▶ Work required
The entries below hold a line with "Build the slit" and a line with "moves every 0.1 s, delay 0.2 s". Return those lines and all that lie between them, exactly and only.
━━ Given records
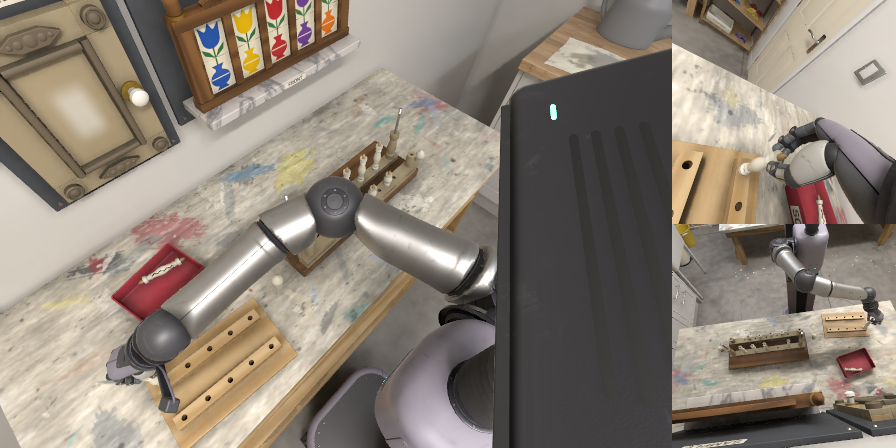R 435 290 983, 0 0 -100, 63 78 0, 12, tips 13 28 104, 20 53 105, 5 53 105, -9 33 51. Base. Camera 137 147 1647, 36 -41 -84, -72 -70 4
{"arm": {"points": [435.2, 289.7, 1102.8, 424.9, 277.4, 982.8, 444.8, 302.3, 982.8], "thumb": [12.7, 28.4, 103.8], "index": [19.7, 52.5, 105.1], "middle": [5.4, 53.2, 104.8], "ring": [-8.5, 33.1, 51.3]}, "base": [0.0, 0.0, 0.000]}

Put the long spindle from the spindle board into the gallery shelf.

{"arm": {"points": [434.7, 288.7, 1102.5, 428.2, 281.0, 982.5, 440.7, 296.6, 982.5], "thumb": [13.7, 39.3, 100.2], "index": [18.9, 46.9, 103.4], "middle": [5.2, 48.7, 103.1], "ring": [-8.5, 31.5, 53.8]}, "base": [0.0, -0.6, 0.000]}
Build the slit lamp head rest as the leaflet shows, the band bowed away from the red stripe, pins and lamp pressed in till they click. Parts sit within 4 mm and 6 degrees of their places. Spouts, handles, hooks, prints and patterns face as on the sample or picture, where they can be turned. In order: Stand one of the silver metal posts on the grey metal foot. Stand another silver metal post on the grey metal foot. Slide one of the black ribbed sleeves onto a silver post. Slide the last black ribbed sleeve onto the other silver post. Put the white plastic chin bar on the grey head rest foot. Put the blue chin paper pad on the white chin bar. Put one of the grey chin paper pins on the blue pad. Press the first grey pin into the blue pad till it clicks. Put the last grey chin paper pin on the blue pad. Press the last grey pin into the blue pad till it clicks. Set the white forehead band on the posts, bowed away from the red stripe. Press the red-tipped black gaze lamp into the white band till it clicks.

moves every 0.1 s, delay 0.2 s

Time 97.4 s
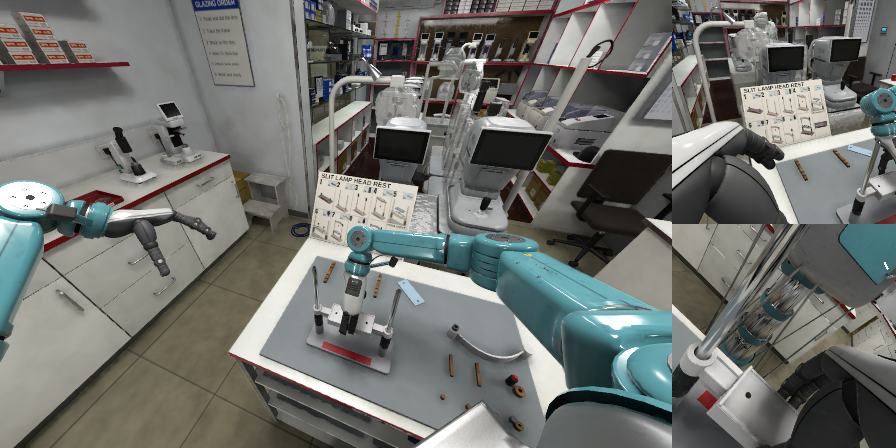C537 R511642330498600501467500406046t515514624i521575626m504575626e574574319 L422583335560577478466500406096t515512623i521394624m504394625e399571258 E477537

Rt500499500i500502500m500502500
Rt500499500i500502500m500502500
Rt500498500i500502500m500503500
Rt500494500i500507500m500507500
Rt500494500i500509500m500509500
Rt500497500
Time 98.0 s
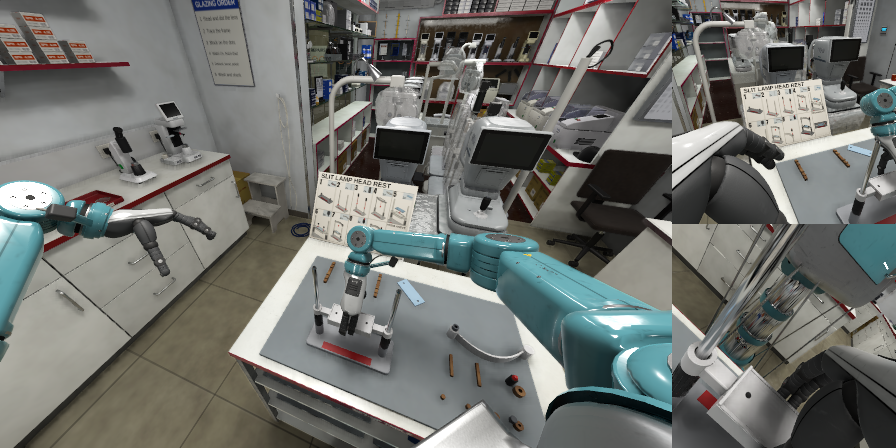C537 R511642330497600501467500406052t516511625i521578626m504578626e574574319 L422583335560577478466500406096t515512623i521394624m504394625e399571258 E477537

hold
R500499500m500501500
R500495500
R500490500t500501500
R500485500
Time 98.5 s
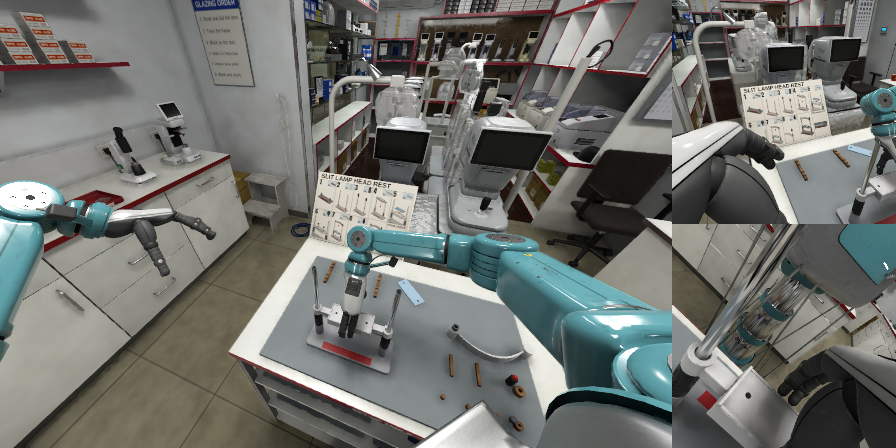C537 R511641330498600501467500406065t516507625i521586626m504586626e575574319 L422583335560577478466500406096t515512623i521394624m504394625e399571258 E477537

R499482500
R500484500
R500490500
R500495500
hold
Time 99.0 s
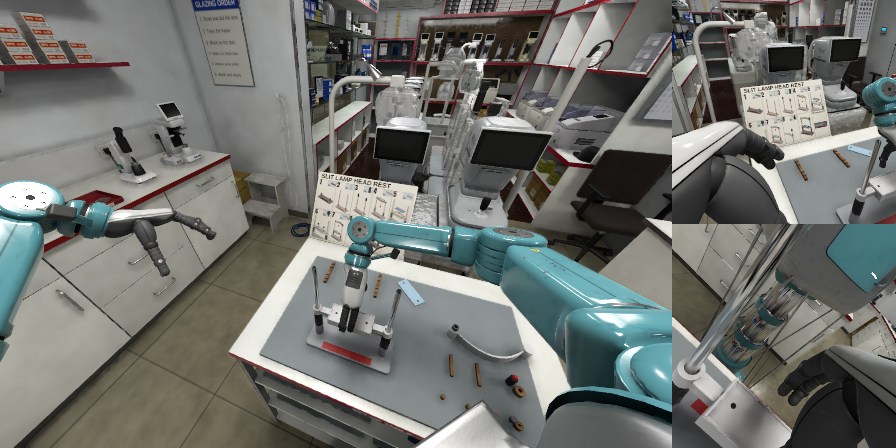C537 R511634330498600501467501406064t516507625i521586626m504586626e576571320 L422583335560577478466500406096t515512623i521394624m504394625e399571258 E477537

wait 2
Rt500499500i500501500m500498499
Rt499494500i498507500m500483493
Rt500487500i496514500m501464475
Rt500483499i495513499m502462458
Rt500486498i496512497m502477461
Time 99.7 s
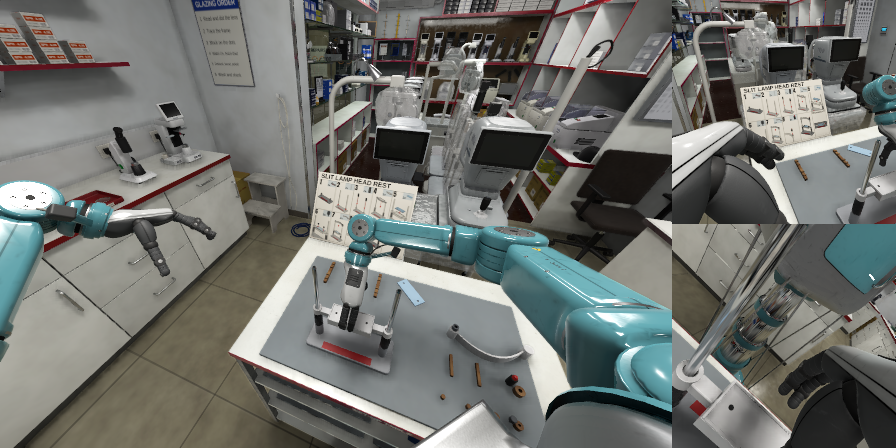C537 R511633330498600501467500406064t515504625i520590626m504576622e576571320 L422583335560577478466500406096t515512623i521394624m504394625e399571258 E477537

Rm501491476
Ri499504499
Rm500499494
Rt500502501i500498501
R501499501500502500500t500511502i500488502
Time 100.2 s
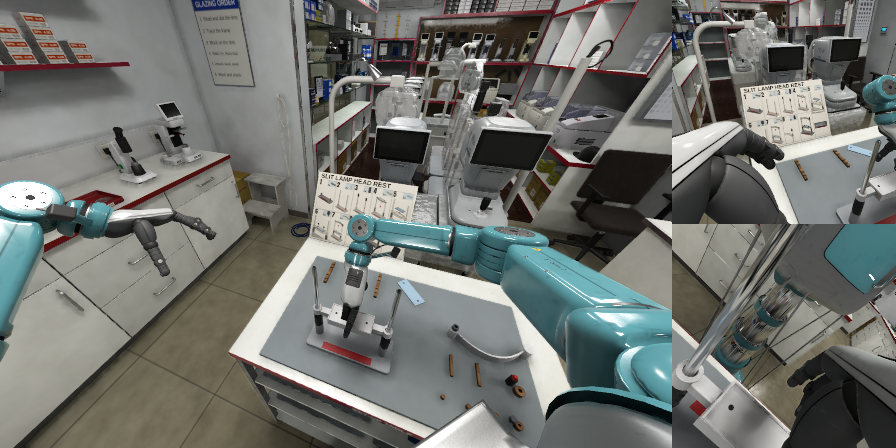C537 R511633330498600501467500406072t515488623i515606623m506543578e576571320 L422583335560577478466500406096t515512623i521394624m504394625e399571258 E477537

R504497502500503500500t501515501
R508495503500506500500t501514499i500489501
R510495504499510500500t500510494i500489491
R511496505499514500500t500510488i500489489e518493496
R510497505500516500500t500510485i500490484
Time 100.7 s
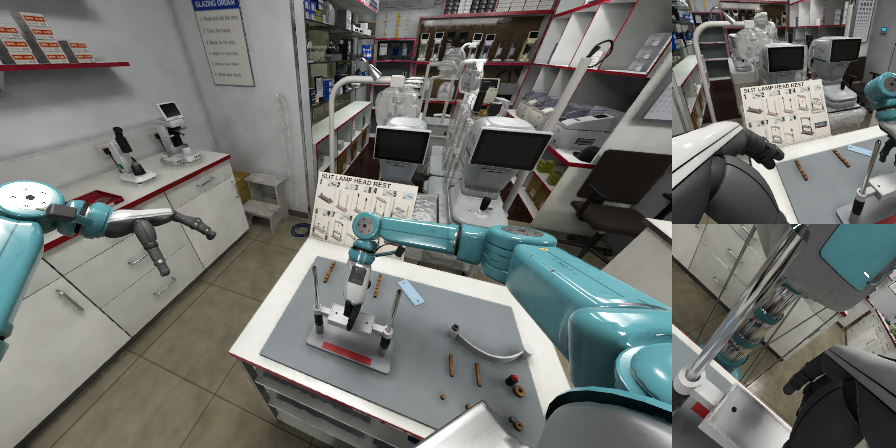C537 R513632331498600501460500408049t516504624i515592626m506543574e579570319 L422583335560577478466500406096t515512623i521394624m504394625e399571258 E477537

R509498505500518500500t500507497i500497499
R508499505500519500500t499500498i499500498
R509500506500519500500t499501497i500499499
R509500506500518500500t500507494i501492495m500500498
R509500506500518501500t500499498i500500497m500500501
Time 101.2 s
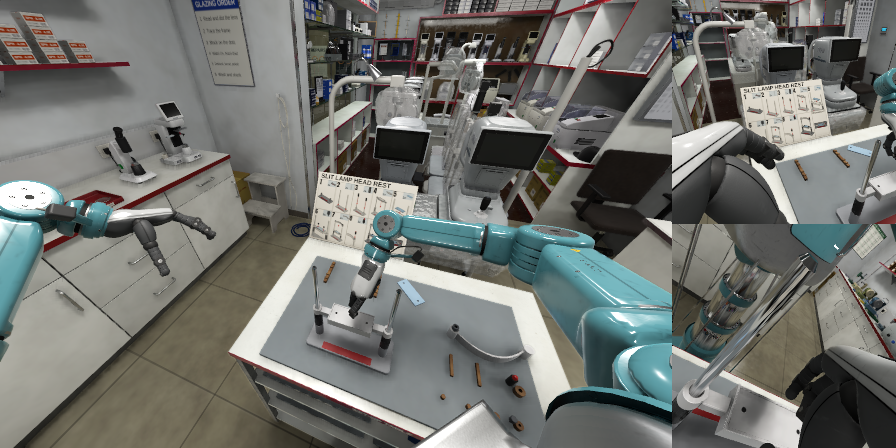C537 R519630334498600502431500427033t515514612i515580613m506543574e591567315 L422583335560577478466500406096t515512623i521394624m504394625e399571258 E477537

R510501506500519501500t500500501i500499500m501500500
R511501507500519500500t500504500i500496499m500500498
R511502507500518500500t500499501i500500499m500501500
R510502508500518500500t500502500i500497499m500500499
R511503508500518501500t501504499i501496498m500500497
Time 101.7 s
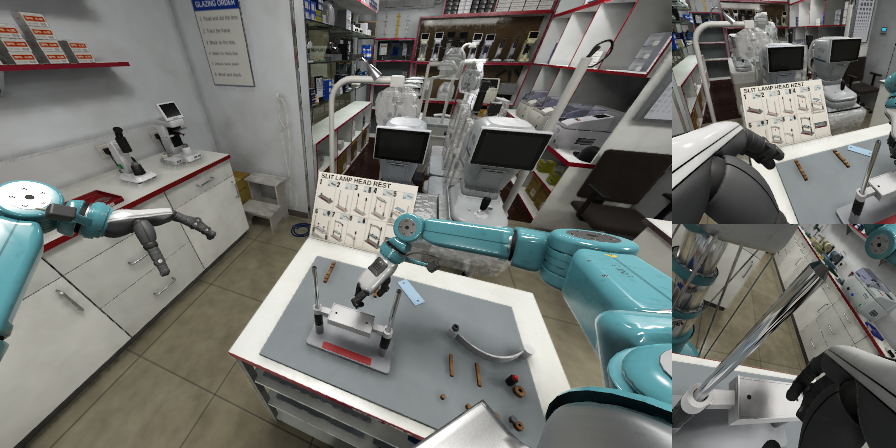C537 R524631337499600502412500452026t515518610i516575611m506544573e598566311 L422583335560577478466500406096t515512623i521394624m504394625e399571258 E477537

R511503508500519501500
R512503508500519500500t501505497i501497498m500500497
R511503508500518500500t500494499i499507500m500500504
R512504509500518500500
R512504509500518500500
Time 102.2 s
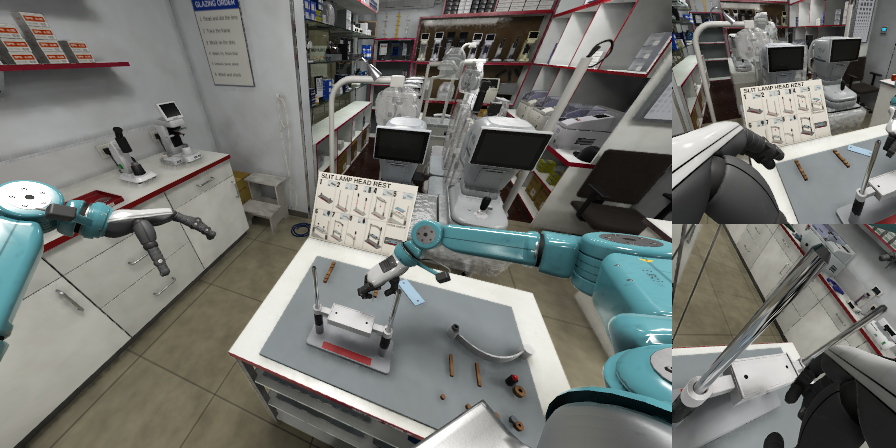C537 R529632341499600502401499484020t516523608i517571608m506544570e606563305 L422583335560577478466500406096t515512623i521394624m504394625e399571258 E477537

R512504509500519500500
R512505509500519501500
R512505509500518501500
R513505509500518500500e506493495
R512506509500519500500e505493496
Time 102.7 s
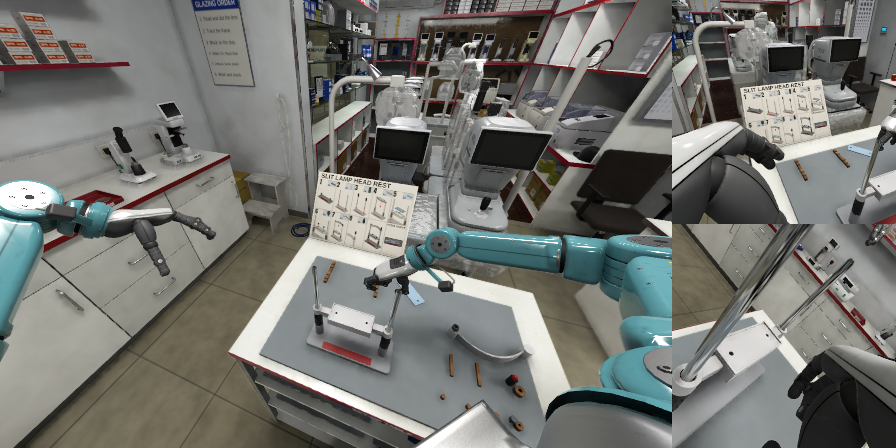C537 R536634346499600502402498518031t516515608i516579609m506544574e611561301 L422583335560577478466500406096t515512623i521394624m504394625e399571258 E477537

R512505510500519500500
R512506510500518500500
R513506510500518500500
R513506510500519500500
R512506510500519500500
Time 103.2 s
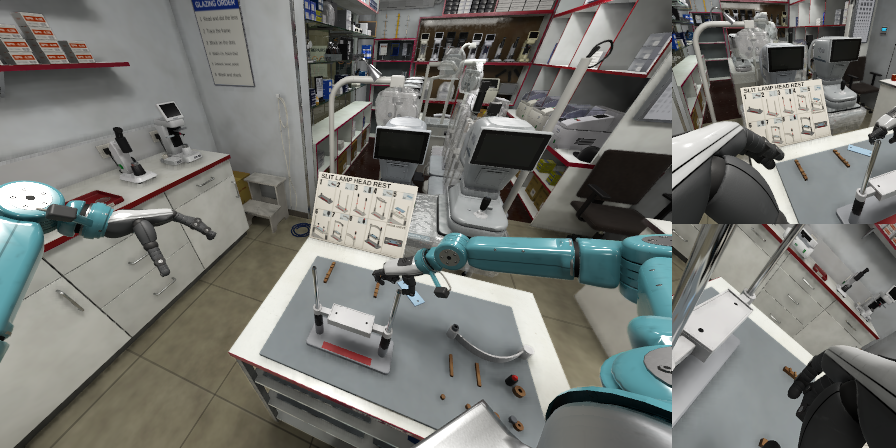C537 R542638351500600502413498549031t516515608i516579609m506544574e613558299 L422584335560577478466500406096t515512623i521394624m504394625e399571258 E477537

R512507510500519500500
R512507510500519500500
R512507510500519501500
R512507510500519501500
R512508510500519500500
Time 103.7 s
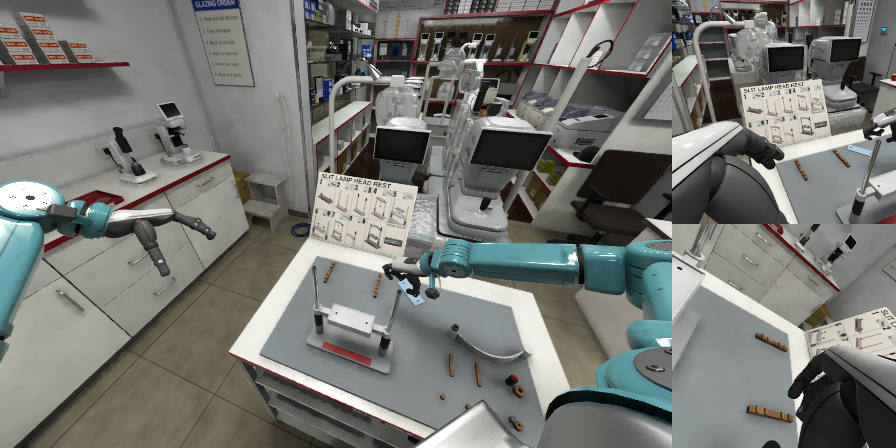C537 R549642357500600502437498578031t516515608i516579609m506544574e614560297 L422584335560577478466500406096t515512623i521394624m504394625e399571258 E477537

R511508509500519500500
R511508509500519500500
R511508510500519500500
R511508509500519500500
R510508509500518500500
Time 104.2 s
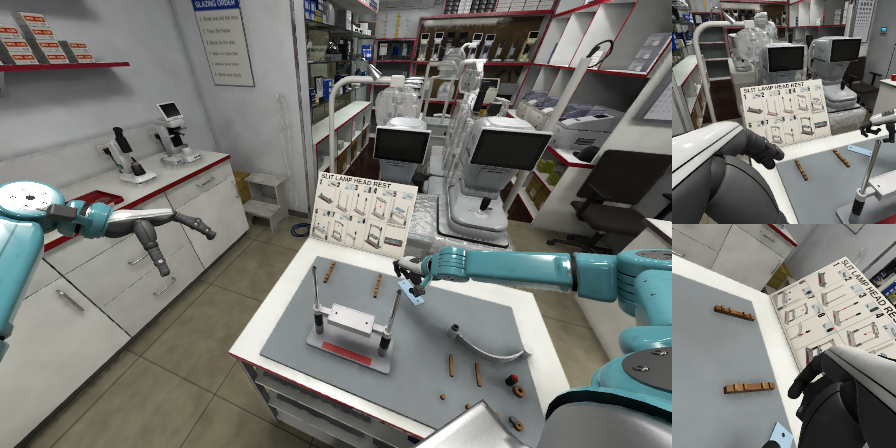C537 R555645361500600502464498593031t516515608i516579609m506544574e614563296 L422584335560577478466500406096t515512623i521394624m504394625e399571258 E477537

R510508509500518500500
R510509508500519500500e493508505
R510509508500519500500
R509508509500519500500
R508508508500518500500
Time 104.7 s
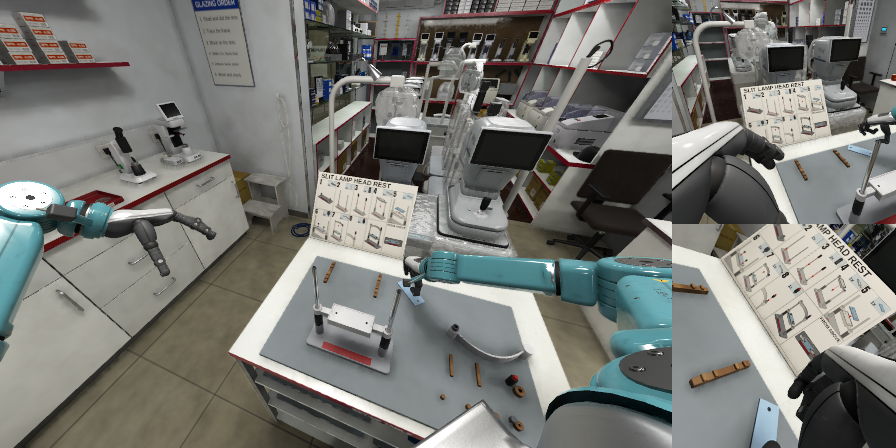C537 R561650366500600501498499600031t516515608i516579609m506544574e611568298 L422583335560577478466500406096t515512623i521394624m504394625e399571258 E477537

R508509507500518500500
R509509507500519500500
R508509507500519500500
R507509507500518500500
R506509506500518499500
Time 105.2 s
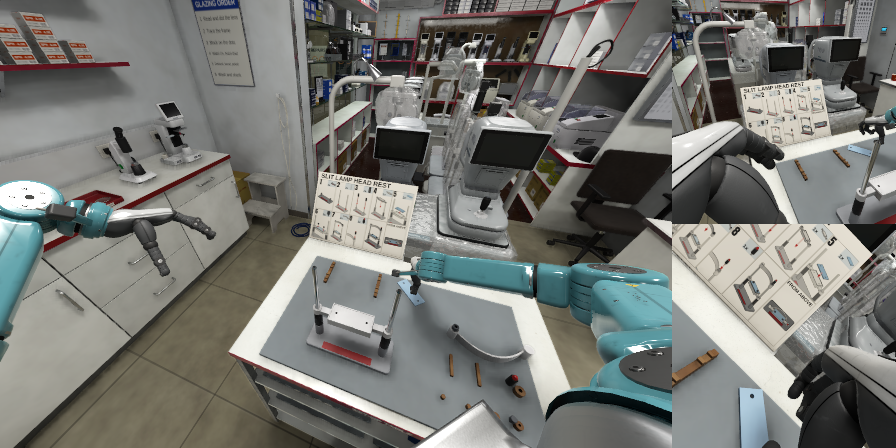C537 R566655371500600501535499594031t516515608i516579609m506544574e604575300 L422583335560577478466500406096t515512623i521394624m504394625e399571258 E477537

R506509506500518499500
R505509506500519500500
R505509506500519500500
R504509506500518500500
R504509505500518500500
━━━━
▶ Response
Build the slit lamp head rest as the leaflet shows, the band bowed away from the red stripe, pins and lamp pressed in till they click. Parts sit within 4 mm and 6 degrees of their places. Spouts, handles, hooks, prints and patterns face as on the sample or picture, where they can be turned. In order: Stand one of the silver metal posts on the grey metal foot. Stand another silver metal post on the grey metal foot. Slide one of the black ribbed sleeves onto a silver post. Slide the last black ribbed sleeve onto the other silver post. Put the white plastic chin bar on the grey head rest foot. Put the blue chin paper pad on the white chin bar. Put one of the grey chin paper pins on the blue pad. Press the first grey pin into the blue pad till it clicks. Put the last grey chin paper pin on the blue pad. Press the last grey pin into the blue pad till it clicks. Set the white forehead band on the posts, bowed away from the red stripe. Press the red-tipped black gaze lamp into the white band till it clicks.

moves every 0.1 s, delay 0.2 s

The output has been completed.